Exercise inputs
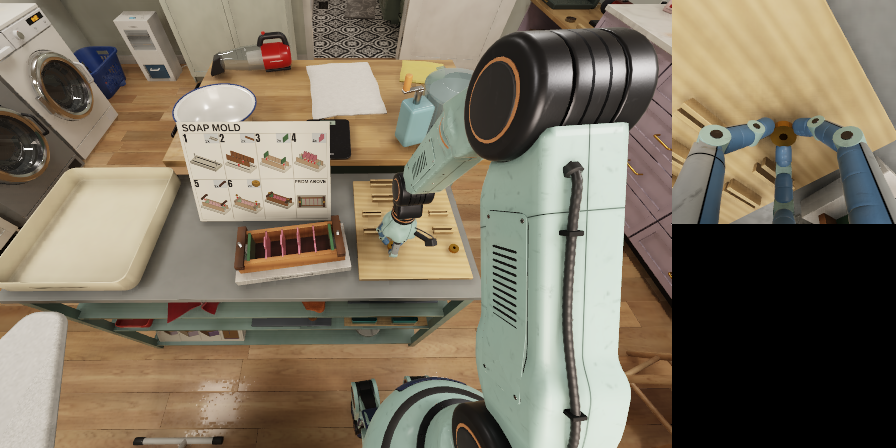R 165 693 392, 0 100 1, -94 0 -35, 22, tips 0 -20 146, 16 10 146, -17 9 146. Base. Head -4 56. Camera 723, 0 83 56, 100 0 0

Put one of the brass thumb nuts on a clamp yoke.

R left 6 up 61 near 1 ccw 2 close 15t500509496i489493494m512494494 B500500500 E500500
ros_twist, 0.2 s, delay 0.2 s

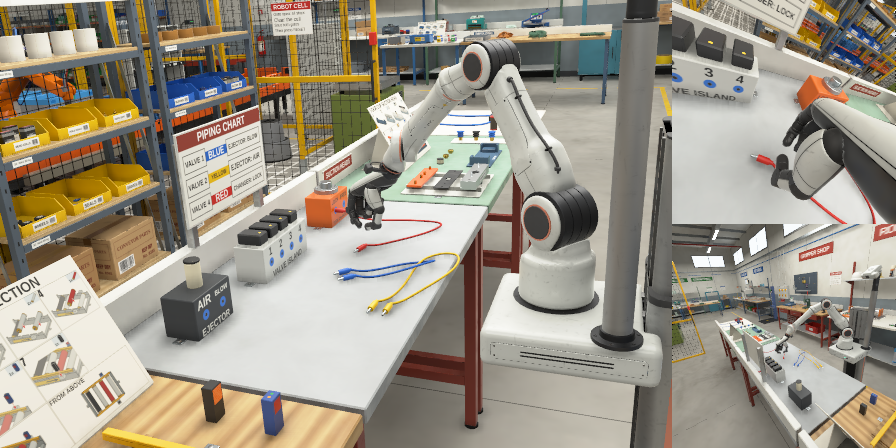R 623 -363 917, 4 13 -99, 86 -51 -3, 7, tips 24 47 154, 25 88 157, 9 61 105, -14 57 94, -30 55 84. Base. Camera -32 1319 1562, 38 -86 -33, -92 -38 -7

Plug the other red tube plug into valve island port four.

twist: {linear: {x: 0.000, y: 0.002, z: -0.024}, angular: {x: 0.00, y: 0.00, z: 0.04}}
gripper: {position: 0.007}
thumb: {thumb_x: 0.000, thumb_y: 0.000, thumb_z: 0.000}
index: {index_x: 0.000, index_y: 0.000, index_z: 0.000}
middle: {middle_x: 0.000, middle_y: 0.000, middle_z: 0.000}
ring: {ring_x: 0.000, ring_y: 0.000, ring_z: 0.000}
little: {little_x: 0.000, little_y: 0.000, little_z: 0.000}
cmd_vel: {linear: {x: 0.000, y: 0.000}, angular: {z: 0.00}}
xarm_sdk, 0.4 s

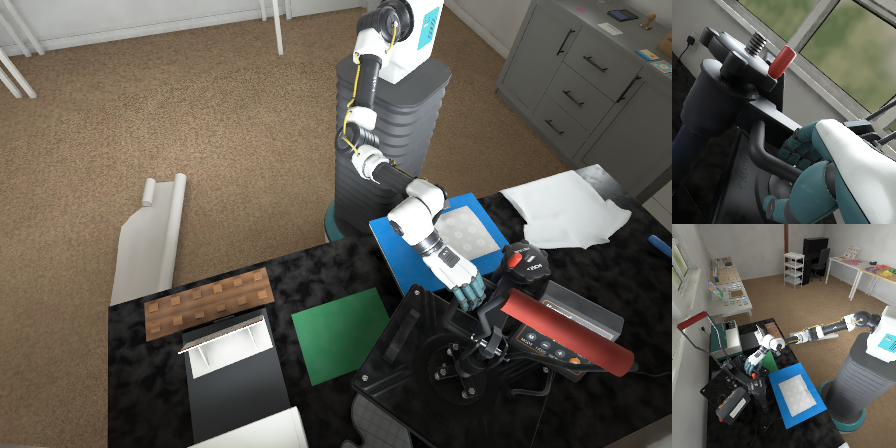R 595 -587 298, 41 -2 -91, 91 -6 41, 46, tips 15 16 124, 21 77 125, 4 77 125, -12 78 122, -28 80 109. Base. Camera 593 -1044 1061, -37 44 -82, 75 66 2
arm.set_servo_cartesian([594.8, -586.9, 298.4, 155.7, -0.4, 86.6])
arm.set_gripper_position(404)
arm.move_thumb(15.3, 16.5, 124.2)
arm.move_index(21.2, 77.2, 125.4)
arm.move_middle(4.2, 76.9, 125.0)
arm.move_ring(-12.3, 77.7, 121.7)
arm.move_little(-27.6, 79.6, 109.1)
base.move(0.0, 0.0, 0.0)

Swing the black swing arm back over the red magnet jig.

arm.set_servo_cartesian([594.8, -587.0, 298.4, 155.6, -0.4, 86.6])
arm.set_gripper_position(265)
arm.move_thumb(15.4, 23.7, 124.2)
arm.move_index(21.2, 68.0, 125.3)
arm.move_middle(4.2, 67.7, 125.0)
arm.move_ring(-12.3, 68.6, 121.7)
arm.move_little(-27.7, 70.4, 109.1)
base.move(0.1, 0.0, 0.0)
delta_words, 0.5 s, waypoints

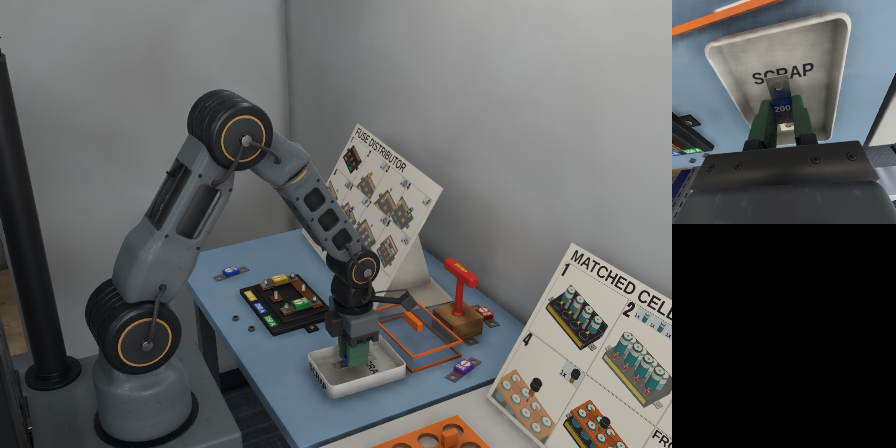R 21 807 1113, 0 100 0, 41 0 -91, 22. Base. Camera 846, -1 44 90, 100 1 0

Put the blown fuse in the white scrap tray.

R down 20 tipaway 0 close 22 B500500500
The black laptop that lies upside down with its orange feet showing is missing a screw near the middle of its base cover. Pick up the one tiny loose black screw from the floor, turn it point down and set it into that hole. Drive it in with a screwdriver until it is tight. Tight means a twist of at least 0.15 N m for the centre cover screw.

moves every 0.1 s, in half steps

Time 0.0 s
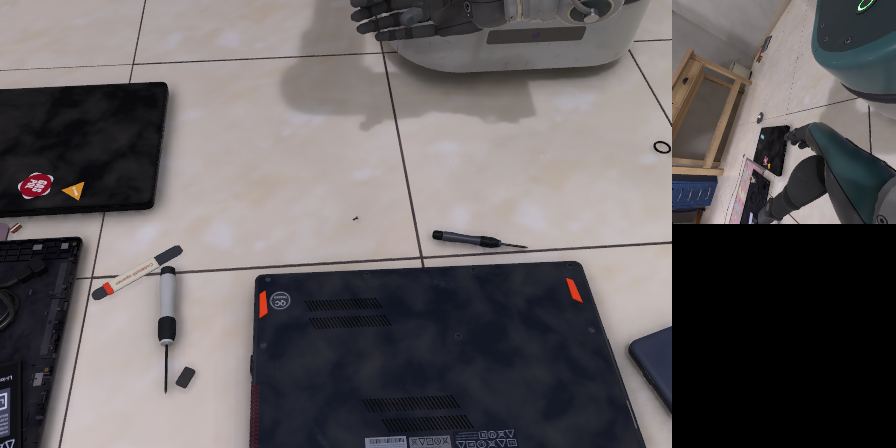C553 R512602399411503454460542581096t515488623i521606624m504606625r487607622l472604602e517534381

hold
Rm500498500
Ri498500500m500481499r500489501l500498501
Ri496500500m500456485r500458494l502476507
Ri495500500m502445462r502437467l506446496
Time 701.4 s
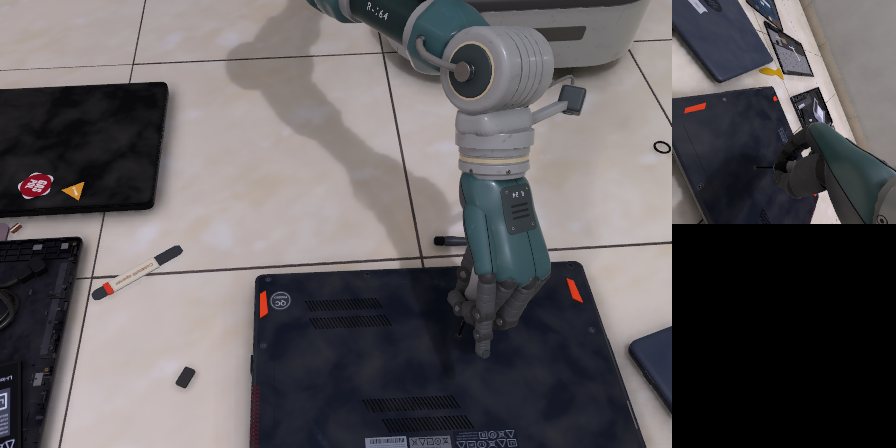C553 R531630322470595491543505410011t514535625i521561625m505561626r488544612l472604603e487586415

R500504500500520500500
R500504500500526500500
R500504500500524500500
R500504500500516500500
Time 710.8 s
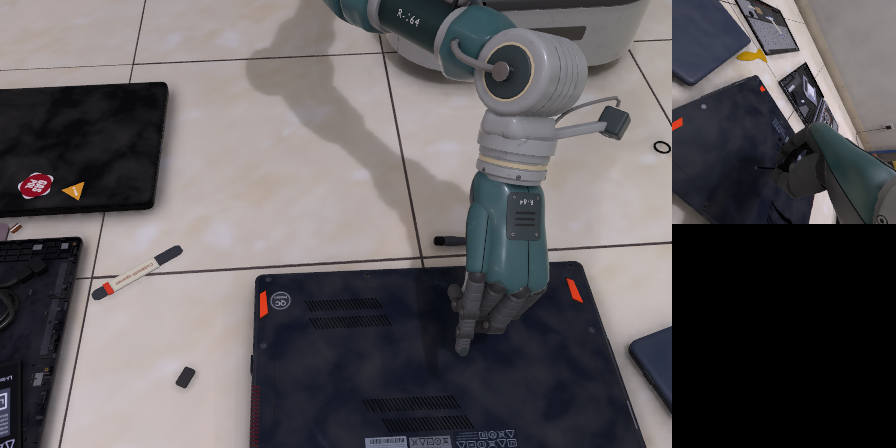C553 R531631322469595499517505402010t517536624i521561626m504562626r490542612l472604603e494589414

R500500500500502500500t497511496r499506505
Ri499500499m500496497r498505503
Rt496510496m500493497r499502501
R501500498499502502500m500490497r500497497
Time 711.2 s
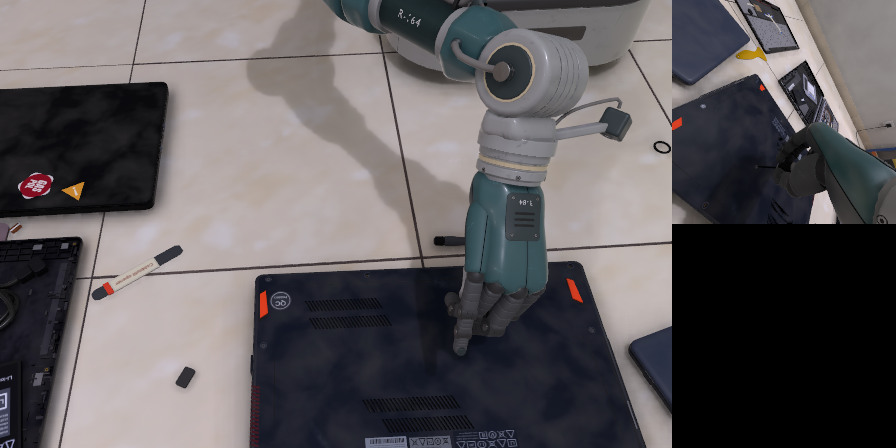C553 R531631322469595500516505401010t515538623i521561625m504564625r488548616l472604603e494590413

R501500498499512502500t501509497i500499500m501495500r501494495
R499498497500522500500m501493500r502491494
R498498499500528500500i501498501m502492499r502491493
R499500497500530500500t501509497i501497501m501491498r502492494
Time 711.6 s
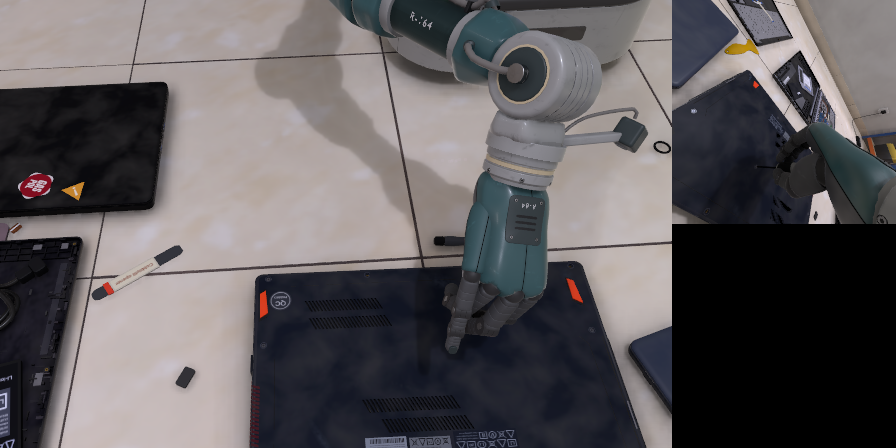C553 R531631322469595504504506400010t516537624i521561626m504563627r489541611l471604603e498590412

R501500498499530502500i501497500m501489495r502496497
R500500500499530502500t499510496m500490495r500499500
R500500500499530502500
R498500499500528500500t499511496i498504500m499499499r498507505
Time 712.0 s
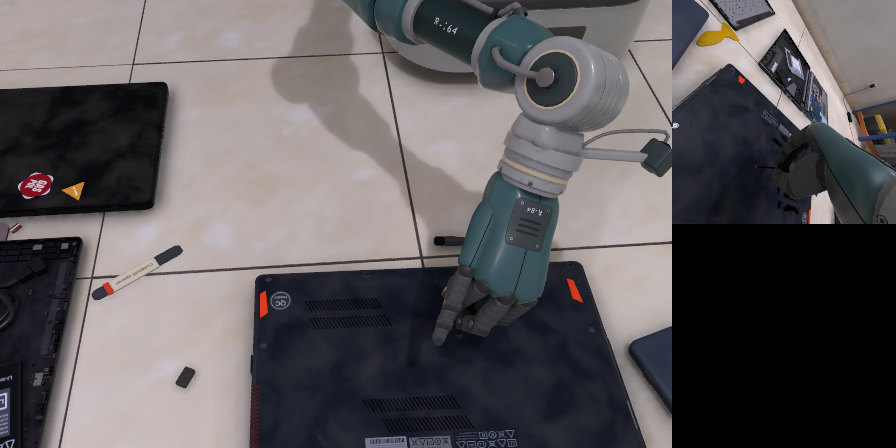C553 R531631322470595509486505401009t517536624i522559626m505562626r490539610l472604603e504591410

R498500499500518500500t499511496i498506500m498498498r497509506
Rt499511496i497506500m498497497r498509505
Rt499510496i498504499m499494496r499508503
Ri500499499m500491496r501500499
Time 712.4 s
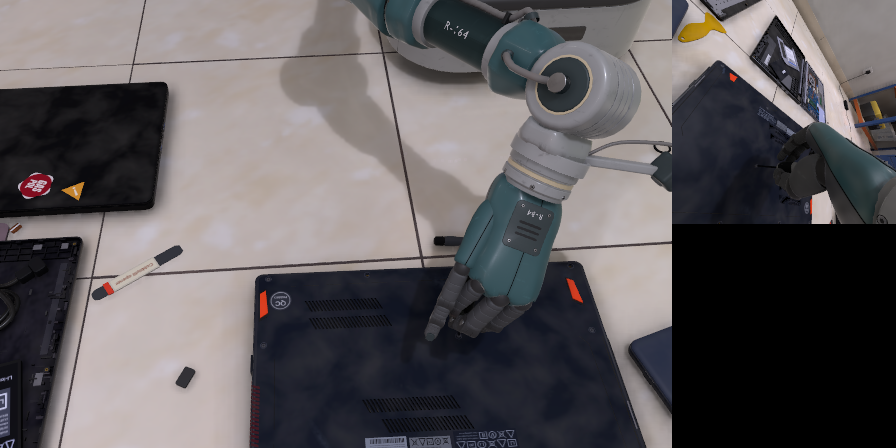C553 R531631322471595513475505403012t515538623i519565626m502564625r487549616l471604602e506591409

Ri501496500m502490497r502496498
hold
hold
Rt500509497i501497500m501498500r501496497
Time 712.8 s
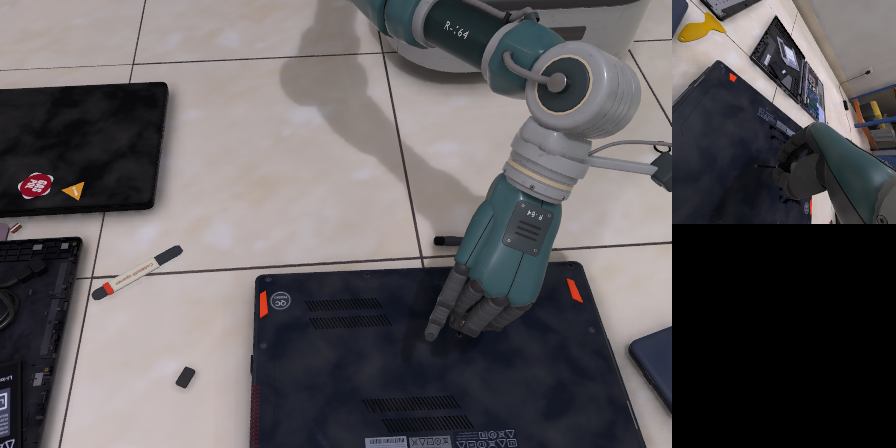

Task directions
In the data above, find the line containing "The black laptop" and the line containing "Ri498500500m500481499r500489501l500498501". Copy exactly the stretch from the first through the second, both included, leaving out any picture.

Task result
The black laptop that lies upside down with its orange feet showing is missing a screw near the middle of its base cover. Pick up the one tiny loose black screw from the floor, turn it point down and set it into that hole. Drive it in with a screwdriver until it is tight. Tight means a twist of at least 0.15 N m for the centre cover screw.

moves every 0.1 s, in half steps

Time 0.0 s
C553 R512602399411503454460542581096t515488623i521606624m504606625r487607622l472604602e517534381

hold
Rm500498500
Ri498500500m500481499r500489501l500498501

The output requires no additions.